Share

Bukan Indahnya Berbagi
Bukan Indahnya Berbagi
Penulis: Mahaya Liliana

Bab 1 (Fatma)

Demi Allah yang menciptakan ruh beserta udara yang mengiringi deru nafas ini, aku sangat beruntung menjadi perempuan yang memiliki suami penyayang. Denyut jantung janin di rahimku inilah buah cinta kasih sayangnya. Bayi yang kukandung sudah mulai memasuki bulan ke sembilan, senyum bahagia tiada tara tak bisa berhenti di wajahku. 

'Fatma' begitu Ia memanggilku, suaranya begitu lembut saat menyebut namaku. Satu tahun yang lalu aku telah resmi bersanding dengan Mas Rizki, Nahru Rizki Budiman. Aku mengenalnya saat Ia berkunjung ke rumah orangtuaku untuk melamarku.

Aku menyibakkan tirai jendela yang menghalangi sinar mentari pagi, dalam sekejap cahaya oranye melesat menembus ruang tengah. 

Drrrrt

Getar handphone terdengar dari meja di belakangku, handphone Mas Rizki tertinggal. Tadi pagi Mas Rizki memang tergesa-gesa saat bersiap-siap menuju kantornya. Perlahan, aku melangkah menuju meja di mana handphone itu berada. Perutku yang sudah membesar, membuat pergerakanku tidak selincah sebelumnya.

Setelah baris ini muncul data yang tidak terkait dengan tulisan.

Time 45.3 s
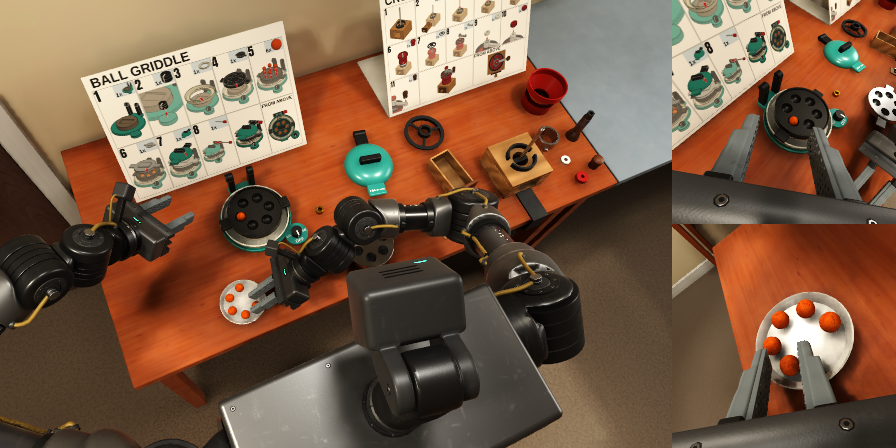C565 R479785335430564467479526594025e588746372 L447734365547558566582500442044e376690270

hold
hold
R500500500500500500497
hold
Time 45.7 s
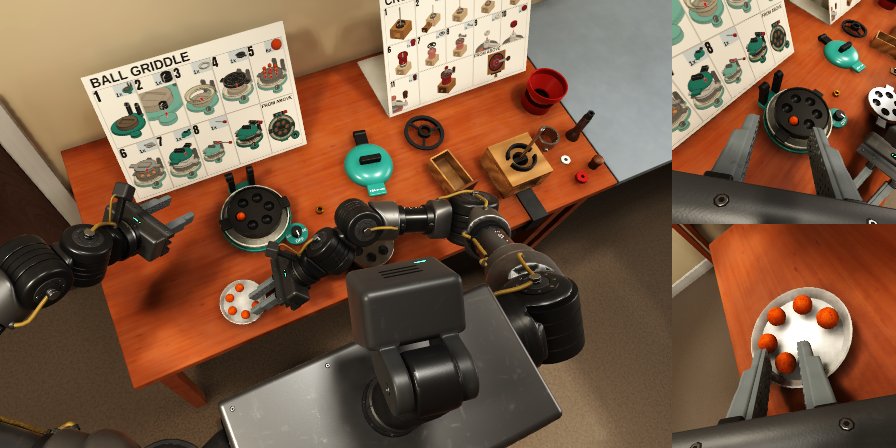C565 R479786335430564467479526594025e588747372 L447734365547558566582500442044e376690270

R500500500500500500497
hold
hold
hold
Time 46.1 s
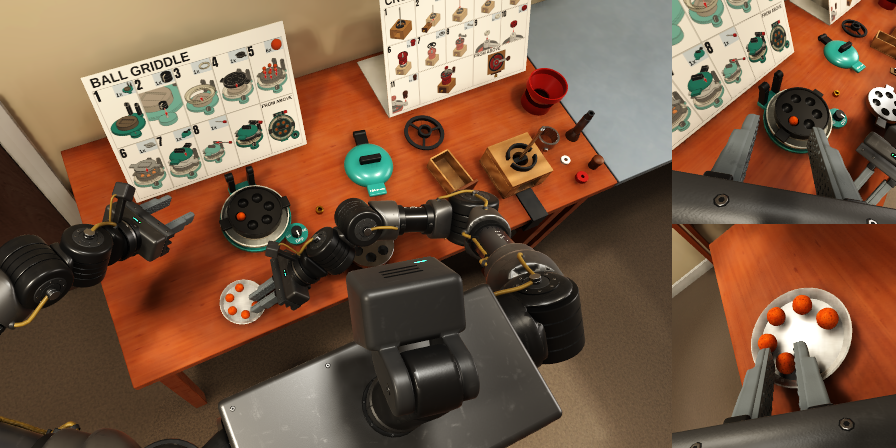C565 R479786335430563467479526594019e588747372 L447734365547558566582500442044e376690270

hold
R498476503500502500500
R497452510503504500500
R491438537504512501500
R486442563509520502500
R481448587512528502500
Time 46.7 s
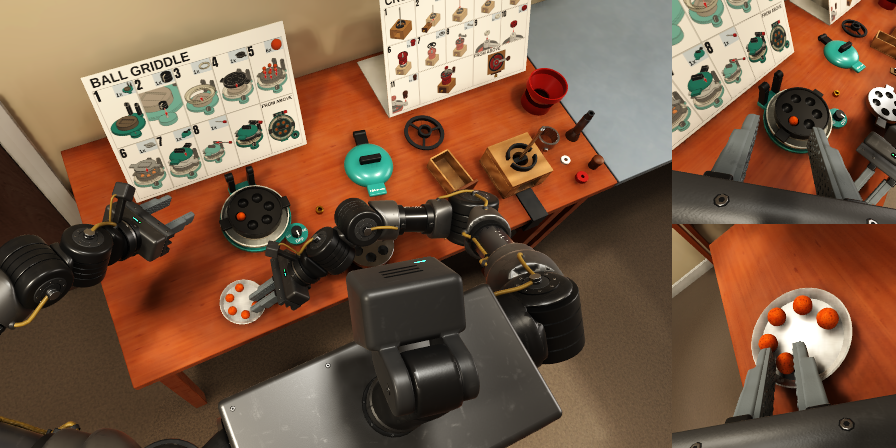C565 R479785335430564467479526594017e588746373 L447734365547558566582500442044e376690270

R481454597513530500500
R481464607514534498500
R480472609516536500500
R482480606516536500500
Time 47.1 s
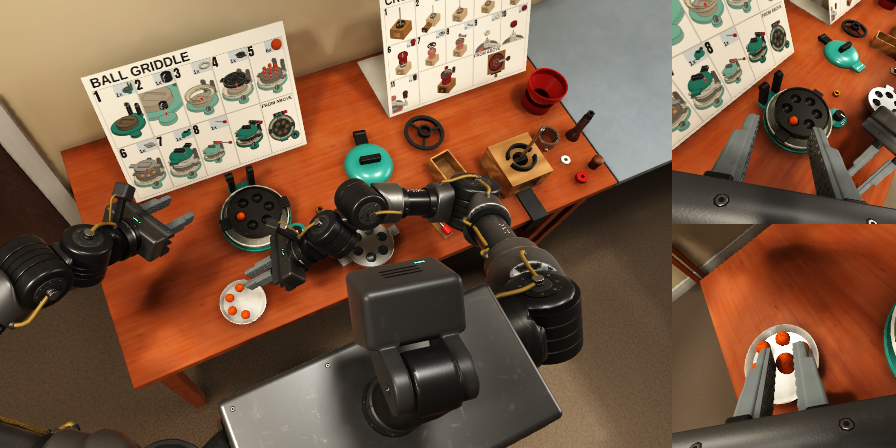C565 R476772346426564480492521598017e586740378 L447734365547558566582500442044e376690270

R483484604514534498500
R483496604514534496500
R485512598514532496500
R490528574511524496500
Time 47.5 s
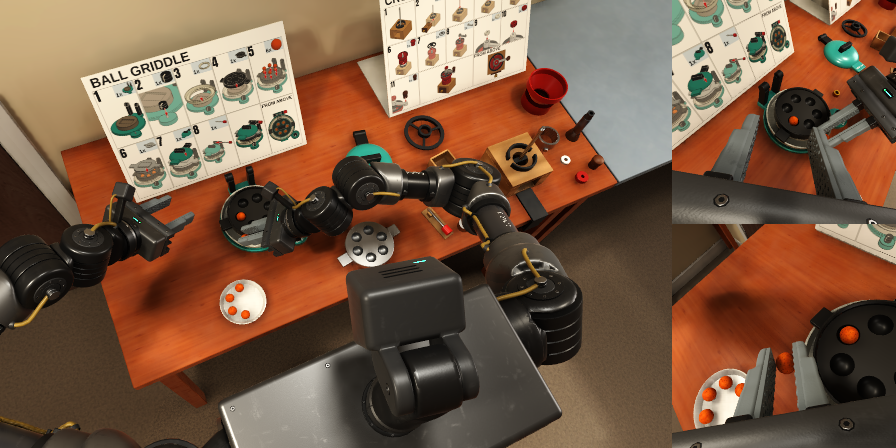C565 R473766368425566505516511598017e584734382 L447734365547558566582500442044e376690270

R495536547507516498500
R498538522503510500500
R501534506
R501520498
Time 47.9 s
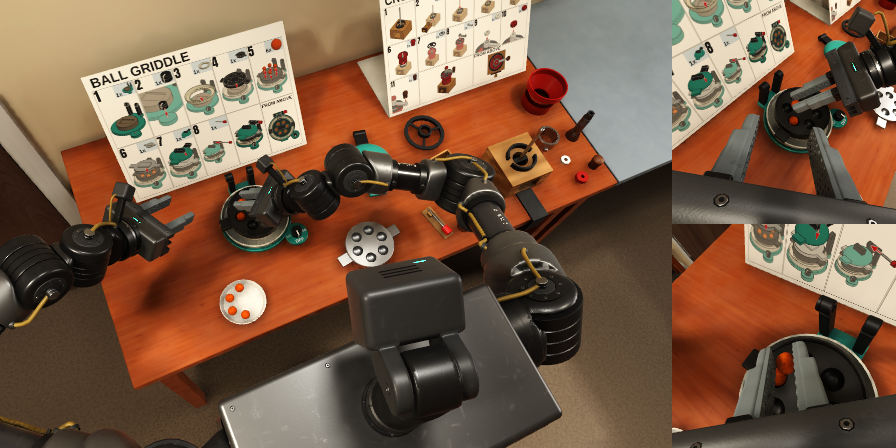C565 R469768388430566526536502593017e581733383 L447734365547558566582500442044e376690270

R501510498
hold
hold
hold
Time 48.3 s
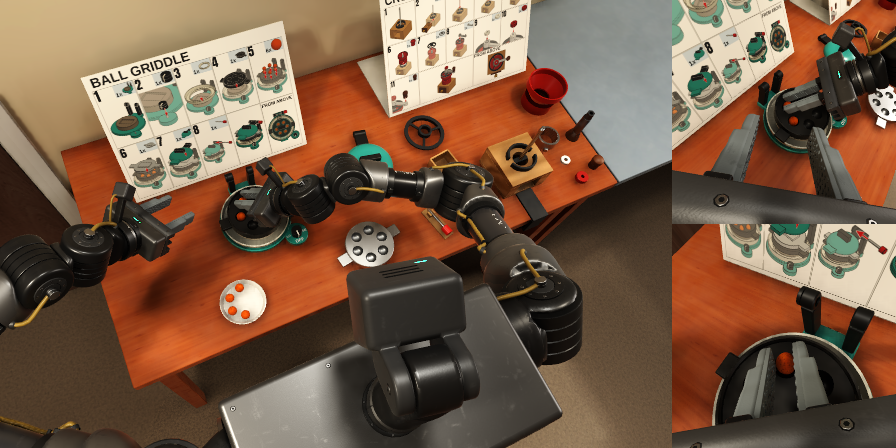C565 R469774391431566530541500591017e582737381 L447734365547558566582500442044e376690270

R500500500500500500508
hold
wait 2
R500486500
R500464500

Sepertinya handphone Mas Rizki tidak dikunci, ada chat W******p yang masuk. 'Fani' begitu nama kontaknya. Siapa itu Fani? Aku mengetuk pesannya,

"Daddy lagi sibuk enggak?"

Hah, Daddy? 

Tendangan kecil dari pangeranku membuat tanganku beralih untuk mengelusnya. Aku mendaratkan tubuhku ke kursi dan terus mengelusnya. "Pangeranku, Bunda di sini. Bunda bersamamu, Nak."

Sembari menyandarkan punggungku, aku membuka WhatssApp di handphone Mas Rizki. Ini mungkin terlihat lancang, namun rasa penasaranku mengalahkan segalanya. Sesekali, aku menghirup dan menghembuskan nafasku untuk mengumpulkan konsentrasiku.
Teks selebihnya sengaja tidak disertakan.